俺はその反対に、頭がいくら死を納得していても、肉体がそれに反発して、死から逃れようとする気がする。運動神経はいいほうだから、なおさらだ。そして臆病なくせに、いざとなると頭が真っ白になって、とんでもないことをしでかしてしまう。それは、最後の死に際ということを考えると、ちょっと面倒なことではあるのだ。
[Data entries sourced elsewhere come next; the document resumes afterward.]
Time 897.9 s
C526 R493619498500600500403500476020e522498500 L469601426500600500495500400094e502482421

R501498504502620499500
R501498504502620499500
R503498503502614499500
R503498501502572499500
痛みや苦しみを感じずに、すっと死ねたらと思うけれど、それができるかどうか。飛行機がハイジャックされて、犯人に拳銃を突き付けられたら、俺は何も考えずに立ち上がって、反射神経のままにその拳銃を掴んでしまうんじゃないかという恐怖。そうやってジタバタしながら、死んでいきたくはないのだが......。
即死なら、痛みや恐怖を感じる暇はない。何かに触って、熱さを感じて手を引っ込めても火傷してしまうのは、神経を刺激が伝わるスピードが遅いからだ。
皮膚で感じた熱さが神経を伝わって脳に達するまでの速度は、せいぜい音速の3分の1だと聞いたことがある。光のスピードがあれば、焦げる前に手を引っ込めることだってできるだろう。
ただ、どんな運動神経のいい人間だって、その速度には限界がある。
ということは即死なら、脳が何かを感じる前に、ぐにゃっといってるわけだから、何も感じないはずだ。
飛行機に乗るときも、そういう死に方なら、なんてことないじゃないかと考える。考えるということは、それだけ死を意識しているということなんだろう。
TAKESHIS'』って映画を撮っていたときも、そのまま読めば「タケ死す」って読めるなあ、なんて考えていた。これが遺作になったら、恰好いいかな、とか。それが運命なんじゃないか、とか。
そう考えると、いろんな偶然が、偶然じゃないように思えてくる。デジタル時計を何気なく見ると、数字がいつもゾロ目になっていたりする。11時11分だったり、2時22分だったり、3時33分だったり。時計を見るたびに数字が揃っている。ちょっと計算してみれば、その数字は1分間変わらないわけだから、確率的にはそれほど特別なことじゃない。それでも、そういうことがやたらと気になってしまう。

死ぬとなったら、淡々と死んでいくんだろうとは思うが、その一方で、都合のいいことを考えている俺もいる。
自分を客観的に眺めて、生きていることを演出するとしたら、いちばんの理想は、いい映画を撮れたときに死ぬことだ。しかし、映画っていうものは完成した瞬間に、気に入らないところが次々に見えてくる。自分の映画に満足することはない。満足するようじゃ、映画監督なんて続けられない。
だから俺も、生きることに興味がないなんて言いながら、いざ死神が現れたら、こう言ってしまいそうな気がする。
「あと1本だけ映画撮らせてくれねえか」
人間、歳を取ると図々しくなる。